- Theatrical release poster
- Spanish: Fuga de cerebros
- Directed by: Fernando González Molina
- Written by: Curro Velázquez Álex Pina
- Produced by: Daniel Écija; Mercedes Gamero; Pablo Olivares;
- Starring: Mario Casas; Amaia Salamanca; Alberto Amarilla; Canco Rodríguez; Gorka Lasaosa; Pablo Penedo;
- Cinematography: Sergio Delgado
- Edited by: Irene Blecua
- Music by: Manel Santiesteban; Cecilia Krull;
- Production company: A3 Films
- Distributed by: Hispano FoxFilm
- Release date: 24 April 2009;
- Running time: 104 minutes
- Country: Spain
- Languages: Spanish; English;
- Box office: €7 million

= Brain Drain (film) =

Brain Drain (Fuga de cerebros) is a 2009 Spanish romantic comedy film directed by Fernando González Molina and starring Mario Casas and Amaia Salamanca. The film is an A3 Films production.

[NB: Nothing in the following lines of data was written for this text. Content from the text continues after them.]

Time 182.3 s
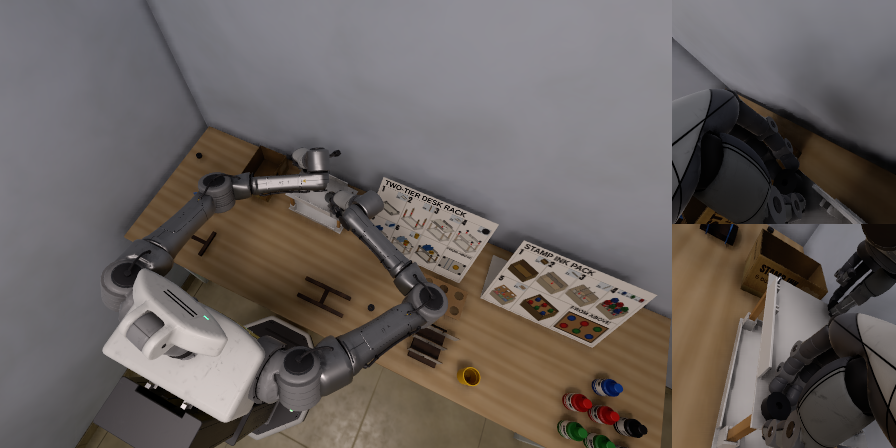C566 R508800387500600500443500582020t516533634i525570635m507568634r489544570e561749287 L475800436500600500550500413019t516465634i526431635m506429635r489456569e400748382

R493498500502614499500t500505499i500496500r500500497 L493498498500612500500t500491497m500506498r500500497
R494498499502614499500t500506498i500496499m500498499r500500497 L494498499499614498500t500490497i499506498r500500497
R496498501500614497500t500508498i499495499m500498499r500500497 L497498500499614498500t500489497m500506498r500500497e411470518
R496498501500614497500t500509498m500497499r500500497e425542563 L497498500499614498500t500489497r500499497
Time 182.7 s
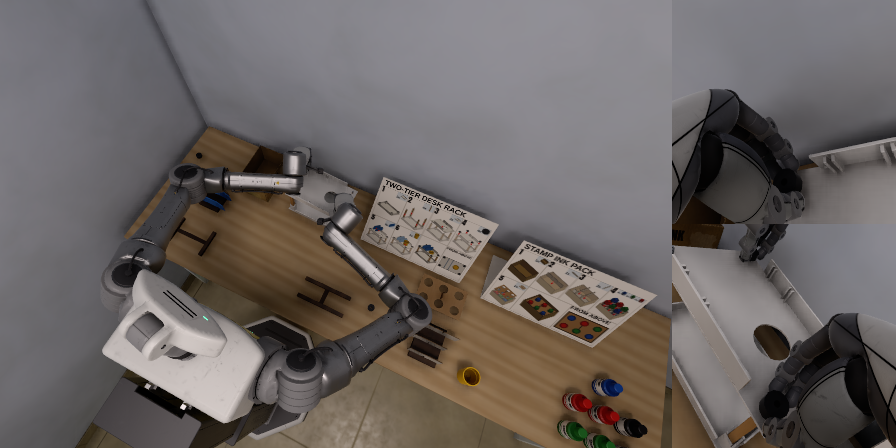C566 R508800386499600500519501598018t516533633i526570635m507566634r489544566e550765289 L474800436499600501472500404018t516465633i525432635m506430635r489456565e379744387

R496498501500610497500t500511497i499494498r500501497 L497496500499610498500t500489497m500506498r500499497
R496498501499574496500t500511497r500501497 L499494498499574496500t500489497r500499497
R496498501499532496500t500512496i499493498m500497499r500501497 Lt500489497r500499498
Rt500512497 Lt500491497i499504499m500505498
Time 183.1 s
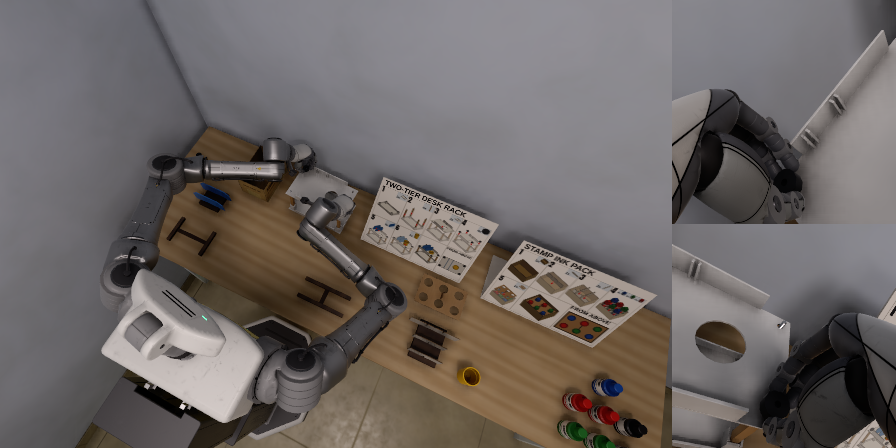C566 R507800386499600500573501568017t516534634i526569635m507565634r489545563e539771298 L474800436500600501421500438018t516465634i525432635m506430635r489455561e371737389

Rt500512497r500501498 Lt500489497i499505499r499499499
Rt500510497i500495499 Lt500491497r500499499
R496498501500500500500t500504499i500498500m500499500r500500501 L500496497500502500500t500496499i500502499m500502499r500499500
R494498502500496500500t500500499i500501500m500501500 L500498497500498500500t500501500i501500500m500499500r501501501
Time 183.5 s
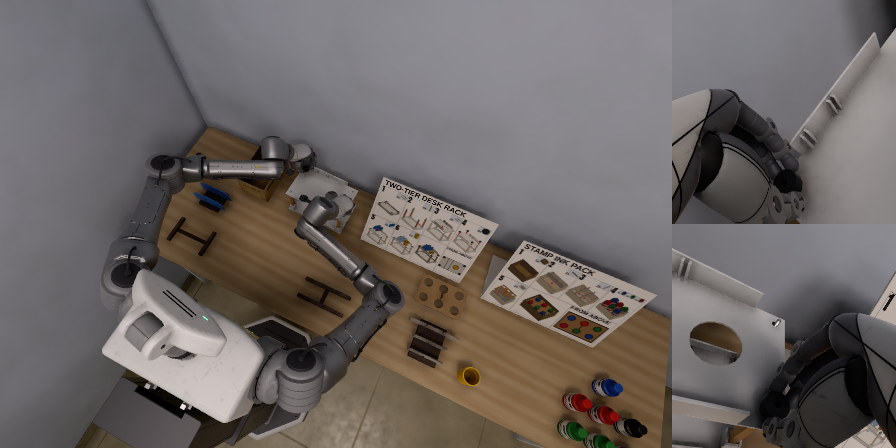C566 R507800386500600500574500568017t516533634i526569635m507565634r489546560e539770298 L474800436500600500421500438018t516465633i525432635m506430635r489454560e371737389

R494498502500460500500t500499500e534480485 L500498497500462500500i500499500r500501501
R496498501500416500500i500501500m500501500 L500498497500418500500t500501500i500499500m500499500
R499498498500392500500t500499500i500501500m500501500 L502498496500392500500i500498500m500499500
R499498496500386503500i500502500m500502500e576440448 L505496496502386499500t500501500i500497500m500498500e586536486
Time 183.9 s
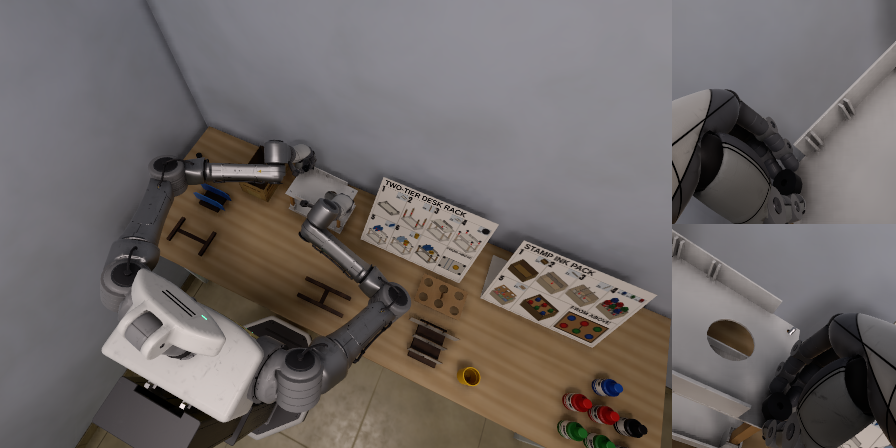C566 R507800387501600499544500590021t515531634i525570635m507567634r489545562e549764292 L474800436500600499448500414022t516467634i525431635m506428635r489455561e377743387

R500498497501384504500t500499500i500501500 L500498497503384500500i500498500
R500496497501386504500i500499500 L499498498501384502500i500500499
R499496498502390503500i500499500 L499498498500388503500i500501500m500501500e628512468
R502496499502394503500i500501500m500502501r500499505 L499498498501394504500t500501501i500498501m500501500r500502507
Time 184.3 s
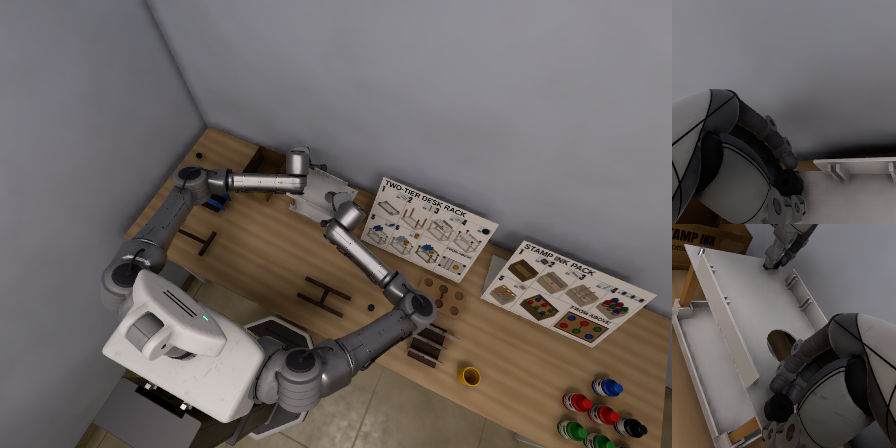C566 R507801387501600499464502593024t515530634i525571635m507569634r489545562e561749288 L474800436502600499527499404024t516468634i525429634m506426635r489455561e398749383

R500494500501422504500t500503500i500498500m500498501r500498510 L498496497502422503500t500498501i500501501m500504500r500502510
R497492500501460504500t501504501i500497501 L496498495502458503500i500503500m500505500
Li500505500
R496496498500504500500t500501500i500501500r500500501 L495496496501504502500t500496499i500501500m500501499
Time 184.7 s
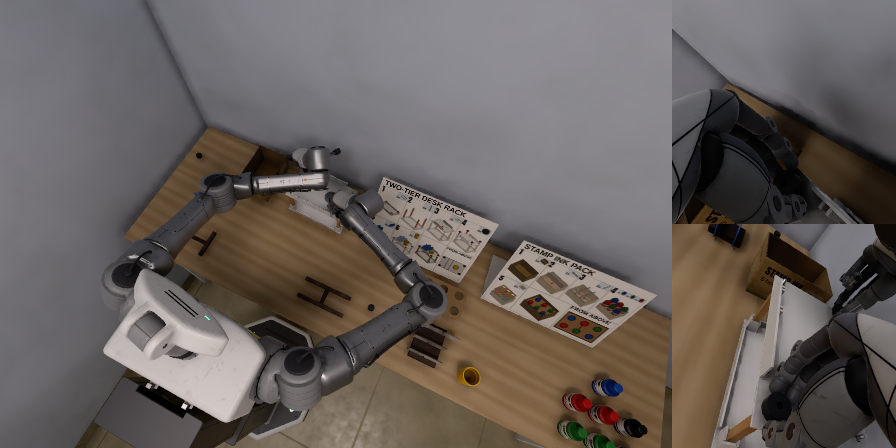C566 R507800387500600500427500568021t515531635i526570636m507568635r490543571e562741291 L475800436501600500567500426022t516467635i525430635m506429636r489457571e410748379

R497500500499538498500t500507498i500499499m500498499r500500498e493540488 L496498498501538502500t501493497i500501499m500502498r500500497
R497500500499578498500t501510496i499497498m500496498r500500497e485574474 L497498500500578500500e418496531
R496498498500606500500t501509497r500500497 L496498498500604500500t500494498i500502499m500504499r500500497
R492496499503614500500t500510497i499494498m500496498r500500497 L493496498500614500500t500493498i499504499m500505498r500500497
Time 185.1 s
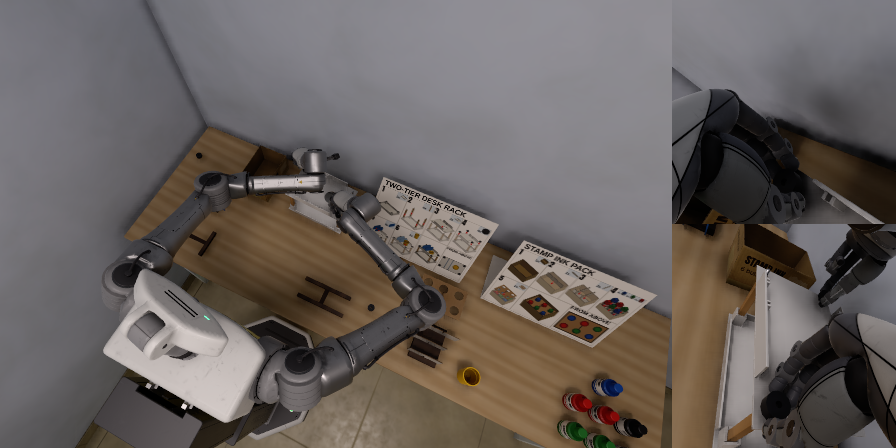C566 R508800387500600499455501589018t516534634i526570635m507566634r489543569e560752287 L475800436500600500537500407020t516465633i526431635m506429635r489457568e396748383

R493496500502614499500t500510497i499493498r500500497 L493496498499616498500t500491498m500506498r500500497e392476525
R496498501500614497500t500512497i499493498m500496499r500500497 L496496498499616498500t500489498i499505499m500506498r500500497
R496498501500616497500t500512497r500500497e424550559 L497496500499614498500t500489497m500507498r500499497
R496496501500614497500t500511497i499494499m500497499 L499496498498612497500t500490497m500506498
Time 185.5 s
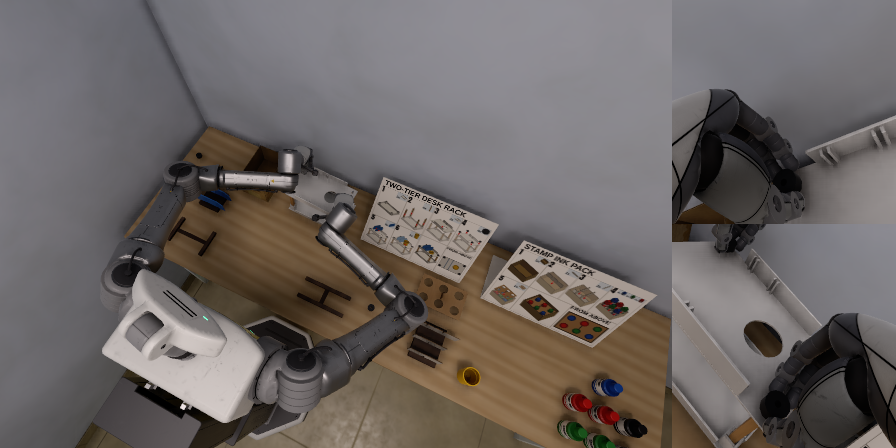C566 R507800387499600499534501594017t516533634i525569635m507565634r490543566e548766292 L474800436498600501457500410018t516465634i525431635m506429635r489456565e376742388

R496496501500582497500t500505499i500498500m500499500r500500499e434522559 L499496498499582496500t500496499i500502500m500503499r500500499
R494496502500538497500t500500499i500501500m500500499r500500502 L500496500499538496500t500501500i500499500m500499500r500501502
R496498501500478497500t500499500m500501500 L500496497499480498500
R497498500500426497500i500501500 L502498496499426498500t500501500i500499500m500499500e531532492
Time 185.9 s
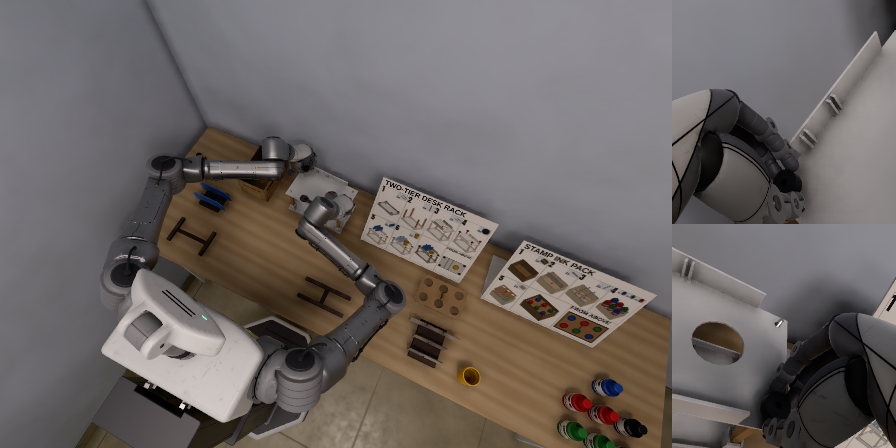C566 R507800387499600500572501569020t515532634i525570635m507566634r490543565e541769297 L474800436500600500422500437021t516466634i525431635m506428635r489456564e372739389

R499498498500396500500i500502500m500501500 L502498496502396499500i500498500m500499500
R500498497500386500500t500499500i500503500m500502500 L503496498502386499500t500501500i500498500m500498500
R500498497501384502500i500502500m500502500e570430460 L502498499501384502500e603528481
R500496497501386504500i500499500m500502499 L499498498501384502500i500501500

The production started on 14 July 2008 in Madrid and Gijón, and its premier was on 24 April 2009. Due to great success at the Spanish box office, the film spawned off a sequel, Brain Drain 2 (2011) and an Italian remake Fuga di Cervelli (2013).

== Plot ==
The film begins with an 18 year old Emilio (Mario Casas) who credits his amorous misadventures with Natalia (Amaia Salamanca) to his physical problems (orthodoncy, orthosis, etc.) When he is 18, he finally gets rid of all his dental paraphernalia and has a chance to confess to Natalia his love. But when she gets a student grant to attend Oxford University (England), all his friends try to help him by going to Oxford too with fake grants.

However, once there, the group must confront several problems, such as their poor English and their disabilities and quirks (one of Emilio's friends is blind, another is paraplegic and the last one is a drug dealer). Despite their impediments, they do their best to help Emilio get closer to Natalia, with disastrous results.

== Cast ==
- Mario Casas as Emilio Carbajosa Benito
- Amaia Salamanca as Natalia
- Alberto Amarilla as José Manuel "Chuli" Sánchez Expósito
- Gorka Lasaosa as Rafael "Ruedas" Garrido Calvo
- Pablo Penedo as Felipe "Corneto" Roldán Salas
- Canco Rodríguez as Raimundo "Cabra" Vargas Montoya
- Blanca Suárez as "Angelical voice"/Speaker
- Sarah Mühlhause as Claudia
- Simon Cohen as Edward Chamberlain
- Carlos Santos as Potro
- Reg Wilson as Professor
- Asunción Balaguer as Emilio's grandmother
- Joan Dalmau as Emilio grandfather
- Álex Angulo as Cecilio Garrido
- Loles León as Rita Calvo
- David Fernández Ortiz as Loren Sánchez
- José Luis Gil as Manuel Roldán
- Mariano Peña as Julián Roldán
- Fernando Guillén as Natalia's grandfather
- Antonio Resines as Natalia's father
- Óscar Casas as Young Emilio Carbajosa Benito (11 years old)
- Oliver Vigil as Young Emilio Carbajosa Benito (8 years old)
- Andrea Diaz as Young Natalia

== Reception ==
In its first week at the Spanish theaters, the film reached €1.22 mill at the office box and nearly 200,000 spectators saw it. With those takings, Brain Drain was the first on the Spanish box and a hit forward to State of Play.

Meanwhile, in the international box office: in United States, the film got $1,614,121 in its first weekend at cinemas.

The total income amounted to almost €7 million, becoming the biggest blockbuster Spanish film in 2009.

The film itself, however, was panned by critics. On Letterboxd the movie has a 2-star rating.